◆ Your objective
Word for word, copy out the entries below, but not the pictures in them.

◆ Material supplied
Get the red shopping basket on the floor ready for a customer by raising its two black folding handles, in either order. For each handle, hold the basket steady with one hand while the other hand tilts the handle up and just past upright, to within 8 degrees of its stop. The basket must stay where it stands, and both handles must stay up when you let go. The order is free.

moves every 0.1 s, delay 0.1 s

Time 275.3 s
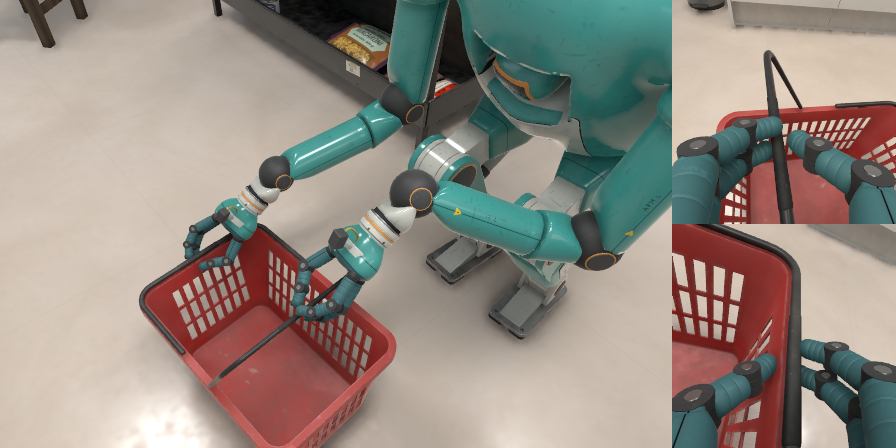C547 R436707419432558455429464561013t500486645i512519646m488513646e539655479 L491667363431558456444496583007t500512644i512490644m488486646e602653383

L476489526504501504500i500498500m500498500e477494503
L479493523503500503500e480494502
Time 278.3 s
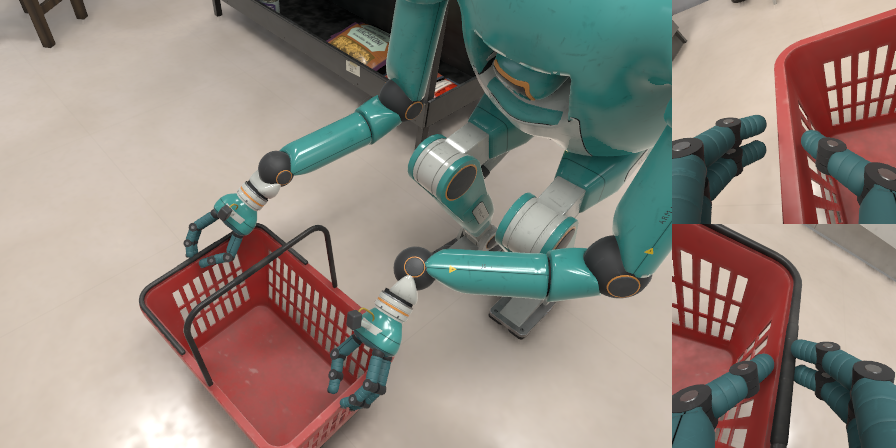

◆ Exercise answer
Get the red shopping basket on the floor ready for a customer by raising its two black folding handles, in either order. For each handle, hold the basket steady with one hand while the other hand tilts the handle up and just past upright, to within 8 degrees of its stop. The basket must stay where it stands, and both handles must stay up when you let go. The order is free.

moves every 0.1 s, delay 0.1 s

Time 275.3 s
C547 R436707419432558455429464561013t500486645i512519646m488513646e539655479 L491667363431558456444496583007t500512644i512490644m488486646e602653383

L476489526504501504500i500498500m500498500e477494503
L479493523503500503500e480494502
Time 278.3 s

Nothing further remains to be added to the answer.